Il y a longtemps que je n'étais pas allée faire un tour Moyen-âge -hormis en zappant sur les chaînes détenues par Saint-Vincent Bolloré ou en tombant sur les propos d'un certain polémiste en train de vendre son livre ou de briguer l'Elysée, on ne sait pas trop- , et cela me manquait un peu. Heureusement "
La Dame de Blackingham" m'a offert l'occasion d'y retourner pour mon plus grand plaisir.
Direction l'Angleterre, donc, et le quatorzième siècle.
Nous sommes en l'an de grâce 1379.
Lady Kathryn, veuve de fraîche date, administre tant bien que mal le domaine de Blackingham que son époux tenait de son père à elle. Pour cette femme d'apparence un peu froide, un peu hautaine, la tâche n'a rien d'aisée. Entre l'intendant du domaine qui refuse de se soumettre à l'autorité d'une femme, le clergé qui ne cesse de la taxer jusqu'à l'étrangler, le shérif qui veut la contraindre à l'épouser (le consente... quoi?) afin de s'emparer de ses biens, elle ne s'en sort pas, pas vraiment. C'est à peine si elle peut compter sur ses fils, des jumeaux encore adolescents aussi différents l'un que l'autre que possible: quant Alfred est le digne fils de son père, jouisseur et violent, Colin, lui, est doux comme un agneau et passe son temps sur son luth quand il ne prie pas.
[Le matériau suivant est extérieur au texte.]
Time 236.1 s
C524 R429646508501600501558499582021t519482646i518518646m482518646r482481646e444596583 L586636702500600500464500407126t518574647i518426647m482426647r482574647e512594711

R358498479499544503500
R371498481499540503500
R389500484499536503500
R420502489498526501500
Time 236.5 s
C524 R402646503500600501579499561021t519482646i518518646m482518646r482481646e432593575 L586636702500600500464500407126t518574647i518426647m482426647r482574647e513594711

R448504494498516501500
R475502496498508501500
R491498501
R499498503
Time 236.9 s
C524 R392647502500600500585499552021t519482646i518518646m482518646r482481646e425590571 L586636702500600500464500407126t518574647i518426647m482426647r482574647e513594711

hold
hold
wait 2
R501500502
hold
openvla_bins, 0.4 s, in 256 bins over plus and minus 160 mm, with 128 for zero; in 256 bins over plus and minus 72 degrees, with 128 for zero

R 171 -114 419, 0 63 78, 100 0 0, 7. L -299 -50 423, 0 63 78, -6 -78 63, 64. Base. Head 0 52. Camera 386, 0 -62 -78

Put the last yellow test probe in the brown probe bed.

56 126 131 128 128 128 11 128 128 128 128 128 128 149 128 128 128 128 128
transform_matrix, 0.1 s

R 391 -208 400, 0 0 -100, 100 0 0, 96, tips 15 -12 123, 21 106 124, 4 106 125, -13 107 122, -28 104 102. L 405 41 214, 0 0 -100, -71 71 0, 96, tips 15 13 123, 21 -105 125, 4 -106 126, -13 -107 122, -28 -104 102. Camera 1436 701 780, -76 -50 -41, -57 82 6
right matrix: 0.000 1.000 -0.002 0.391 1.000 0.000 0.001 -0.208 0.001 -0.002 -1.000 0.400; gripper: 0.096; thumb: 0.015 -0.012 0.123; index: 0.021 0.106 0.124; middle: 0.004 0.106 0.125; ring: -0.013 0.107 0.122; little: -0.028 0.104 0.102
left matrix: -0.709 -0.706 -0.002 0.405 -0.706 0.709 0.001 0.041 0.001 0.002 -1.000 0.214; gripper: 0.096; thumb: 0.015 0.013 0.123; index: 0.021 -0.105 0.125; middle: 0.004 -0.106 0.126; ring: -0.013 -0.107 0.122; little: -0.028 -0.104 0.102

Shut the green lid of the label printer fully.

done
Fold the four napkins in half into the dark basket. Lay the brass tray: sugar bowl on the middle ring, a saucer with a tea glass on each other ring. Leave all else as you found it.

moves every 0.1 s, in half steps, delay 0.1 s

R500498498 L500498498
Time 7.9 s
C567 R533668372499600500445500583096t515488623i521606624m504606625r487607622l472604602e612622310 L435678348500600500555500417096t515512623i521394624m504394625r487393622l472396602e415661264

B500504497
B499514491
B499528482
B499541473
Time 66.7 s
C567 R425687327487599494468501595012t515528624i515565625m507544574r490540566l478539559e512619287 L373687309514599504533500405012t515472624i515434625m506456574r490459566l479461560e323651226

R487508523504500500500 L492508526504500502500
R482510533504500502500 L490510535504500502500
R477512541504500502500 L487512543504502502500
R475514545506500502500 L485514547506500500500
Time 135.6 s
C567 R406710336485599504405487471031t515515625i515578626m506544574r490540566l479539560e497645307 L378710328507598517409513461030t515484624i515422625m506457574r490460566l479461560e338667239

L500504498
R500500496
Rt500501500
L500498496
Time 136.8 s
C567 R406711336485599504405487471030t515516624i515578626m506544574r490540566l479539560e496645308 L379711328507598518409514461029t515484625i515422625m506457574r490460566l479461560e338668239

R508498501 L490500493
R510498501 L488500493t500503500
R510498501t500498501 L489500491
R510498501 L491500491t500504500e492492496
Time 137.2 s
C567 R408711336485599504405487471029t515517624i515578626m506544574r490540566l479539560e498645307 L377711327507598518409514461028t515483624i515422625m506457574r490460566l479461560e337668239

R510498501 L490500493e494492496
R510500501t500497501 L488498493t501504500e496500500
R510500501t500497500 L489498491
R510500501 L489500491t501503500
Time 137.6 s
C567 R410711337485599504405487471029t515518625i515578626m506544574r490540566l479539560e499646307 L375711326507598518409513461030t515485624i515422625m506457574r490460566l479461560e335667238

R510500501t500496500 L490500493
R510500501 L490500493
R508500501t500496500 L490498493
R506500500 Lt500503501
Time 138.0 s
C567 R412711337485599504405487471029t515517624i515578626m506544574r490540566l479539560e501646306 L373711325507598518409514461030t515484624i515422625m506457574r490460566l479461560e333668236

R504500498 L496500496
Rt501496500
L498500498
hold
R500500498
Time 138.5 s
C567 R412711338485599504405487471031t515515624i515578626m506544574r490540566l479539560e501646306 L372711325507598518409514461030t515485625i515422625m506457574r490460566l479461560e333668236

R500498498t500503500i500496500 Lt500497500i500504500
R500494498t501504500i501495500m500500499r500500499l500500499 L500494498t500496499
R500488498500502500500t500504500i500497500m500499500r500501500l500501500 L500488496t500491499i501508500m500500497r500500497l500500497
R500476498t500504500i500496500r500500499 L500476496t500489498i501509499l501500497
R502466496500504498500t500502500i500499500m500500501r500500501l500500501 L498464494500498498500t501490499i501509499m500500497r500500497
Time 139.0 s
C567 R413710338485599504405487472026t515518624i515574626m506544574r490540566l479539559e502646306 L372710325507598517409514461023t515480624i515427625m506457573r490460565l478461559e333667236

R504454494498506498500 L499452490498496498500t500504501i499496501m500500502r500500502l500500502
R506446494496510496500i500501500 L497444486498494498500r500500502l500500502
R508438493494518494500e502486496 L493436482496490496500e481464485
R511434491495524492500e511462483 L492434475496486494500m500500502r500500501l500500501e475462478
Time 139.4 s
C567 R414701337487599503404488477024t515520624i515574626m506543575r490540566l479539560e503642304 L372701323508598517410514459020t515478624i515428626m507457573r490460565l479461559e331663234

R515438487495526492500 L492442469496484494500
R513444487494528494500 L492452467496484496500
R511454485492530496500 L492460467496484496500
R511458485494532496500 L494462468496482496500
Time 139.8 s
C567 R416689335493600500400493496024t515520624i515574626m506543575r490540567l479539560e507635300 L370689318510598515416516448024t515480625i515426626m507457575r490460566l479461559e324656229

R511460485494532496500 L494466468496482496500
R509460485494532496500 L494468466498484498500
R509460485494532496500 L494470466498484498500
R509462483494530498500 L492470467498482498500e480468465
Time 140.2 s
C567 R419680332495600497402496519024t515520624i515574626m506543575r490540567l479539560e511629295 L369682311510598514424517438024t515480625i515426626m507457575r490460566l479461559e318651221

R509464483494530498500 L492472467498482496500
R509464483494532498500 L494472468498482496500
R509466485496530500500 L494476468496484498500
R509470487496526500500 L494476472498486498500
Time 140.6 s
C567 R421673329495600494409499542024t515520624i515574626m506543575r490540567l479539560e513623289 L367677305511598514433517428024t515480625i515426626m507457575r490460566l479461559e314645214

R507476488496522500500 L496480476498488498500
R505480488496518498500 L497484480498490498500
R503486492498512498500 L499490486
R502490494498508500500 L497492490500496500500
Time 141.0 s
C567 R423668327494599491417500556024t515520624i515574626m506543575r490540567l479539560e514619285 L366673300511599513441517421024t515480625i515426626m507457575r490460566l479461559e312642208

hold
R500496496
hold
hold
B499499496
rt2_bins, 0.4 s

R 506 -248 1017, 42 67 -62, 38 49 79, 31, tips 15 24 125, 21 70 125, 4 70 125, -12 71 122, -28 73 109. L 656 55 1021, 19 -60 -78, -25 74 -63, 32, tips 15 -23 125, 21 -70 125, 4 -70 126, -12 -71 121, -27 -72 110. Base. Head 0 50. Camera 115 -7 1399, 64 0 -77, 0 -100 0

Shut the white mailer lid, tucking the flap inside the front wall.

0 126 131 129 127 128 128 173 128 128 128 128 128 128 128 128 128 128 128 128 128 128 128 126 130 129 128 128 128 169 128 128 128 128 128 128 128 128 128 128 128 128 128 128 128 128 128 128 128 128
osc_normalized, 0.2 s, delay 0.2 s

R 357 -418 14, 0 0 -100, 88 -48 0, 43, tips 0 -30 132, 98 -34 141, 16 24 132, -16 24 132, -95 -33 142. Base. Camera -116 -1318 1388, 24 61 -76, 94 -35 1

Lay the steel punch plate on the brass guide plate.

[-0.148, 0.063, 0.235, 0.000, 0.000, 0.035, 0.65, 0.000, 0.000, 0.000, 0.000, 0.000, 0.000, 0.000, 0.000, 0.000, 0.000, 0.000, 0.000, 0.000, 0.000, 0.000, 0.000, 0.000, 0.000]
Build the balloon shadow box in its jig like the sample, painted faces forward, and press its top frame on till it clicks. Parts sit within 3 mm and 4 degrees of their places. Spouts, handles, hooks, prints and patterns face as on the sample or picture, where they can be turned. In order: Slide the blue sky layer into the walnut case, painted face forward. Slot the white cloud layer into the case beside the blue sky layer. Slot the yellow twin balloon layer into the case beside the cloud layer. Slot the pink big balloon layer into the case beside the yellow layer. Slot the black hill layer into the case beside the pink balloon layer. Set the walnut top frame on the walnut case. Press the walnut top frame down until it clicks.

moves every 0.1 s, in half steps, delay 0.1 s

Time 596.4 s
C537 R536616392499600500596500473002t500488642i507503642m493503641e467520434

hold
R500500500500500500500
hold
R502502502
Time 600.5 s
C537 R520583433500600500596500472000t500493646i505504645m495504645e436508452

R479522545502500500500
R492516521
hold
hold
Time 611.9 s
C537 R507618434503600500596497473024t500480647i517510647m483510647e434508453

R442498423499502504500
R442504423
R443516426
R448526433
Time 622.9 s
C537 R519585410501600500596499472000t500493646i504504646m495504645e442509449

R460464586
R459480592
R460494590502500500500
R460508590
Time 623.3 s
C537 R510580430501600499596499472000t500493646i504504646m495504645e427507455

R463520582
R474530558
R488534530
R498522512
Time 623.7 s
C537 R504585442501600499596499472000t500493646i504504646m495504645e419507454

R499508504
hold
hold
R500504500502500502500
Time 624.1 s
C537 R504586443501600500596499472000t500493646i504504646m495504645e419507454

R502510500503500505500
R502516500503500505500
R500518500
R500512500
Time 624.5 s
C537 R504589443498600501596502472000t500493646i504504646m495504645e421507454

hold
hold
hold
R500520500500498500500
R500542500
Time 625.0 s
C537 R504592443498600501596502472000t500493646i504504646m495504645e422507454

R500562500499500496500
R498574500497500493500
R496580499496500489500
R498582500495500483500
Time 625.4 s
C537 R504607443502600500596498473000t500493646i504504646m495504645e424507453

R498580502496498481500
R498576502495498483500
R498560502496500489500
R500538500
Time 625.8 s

Finn est un enlumineur renommé. Il arrive à Norwich sur les ordres de l'abbé de Broomholm qui, souhaitant voir sa bibliothèque posséder un fleuron aussi beau que celui de Kells, requiert ses services pour enluminer l'évangile de
Saint-Jean. Comme il est nanti de sa fille, seize ans et des yeux à se damner, il ne peut loger à l'abbaye... Moyennant finance, l'abbé entreprend donc de les loger à Blackingham.
Comme il fallait s'y attendre, c'est là que les ennuis commencent d'autant qu'aux intrigues personnelles des personnages - haine et jalousie, amours interdites- viennent s'ajouter les soubresauts de la grande Histoire, les querelles politiques, les bouleversements religieux, l'intolérance et la foi, l'âpreté de la vie des serfs qui ne mangent pas toujours à leur faim et celle des femmes aussi, la soif de pouvoir et la cruauté des prélats de l'Eglise, les écrits de John Wycliffe, ce méconnu précurseur de la Réforme...
Il en ressort un roman historique dans la plus pure tradition, mêlant personnages fictifs et personnages historiques, grands et petits événements et c'est absolument passionnant. Impossible de lâcher le roman avant de l'avoir terminé tant on est happé par ce qu'il conte, tant on se captive pour ce qui arrive aux personnages qui ont le bon goût d'être parfaitement imparfaits en ce qui concerne les premiers rôles et très attachants pour ce qui est des seconds rôles. Je pense à Mi-Tom, à Magda, à Agnès.
Par ailleurs, en sus de son aspect purement romanesque, "
La Dame de Blackingham" est un texte rigoureux, documenté qui donne à voir avec beaucoup de clarté une période historique complexe et troublée, qui ressort par exemple de l'oubli la figure intrigante, fascinante même de Julienne de Norwich (première femme de lettres à avoir écrit en langue "vulgaire", l'anglais ici) ou un penseur comme Wycliffe tout en nous immergeant avec talent dans la vie quotidienne de celles et ceux qui firent leur époque.
Certes, les histoires d'amour sont peut-être un peu attendues et on n'échappe pas à quelques clichés, surtout vis-à-vis des antagonistes de l'histoire, mais l'intrigue se défend et se défend bien: pas de mièvrerie à l'horizon, beaucoup d'amertume et de désenchantement et une fin... comme je les aime.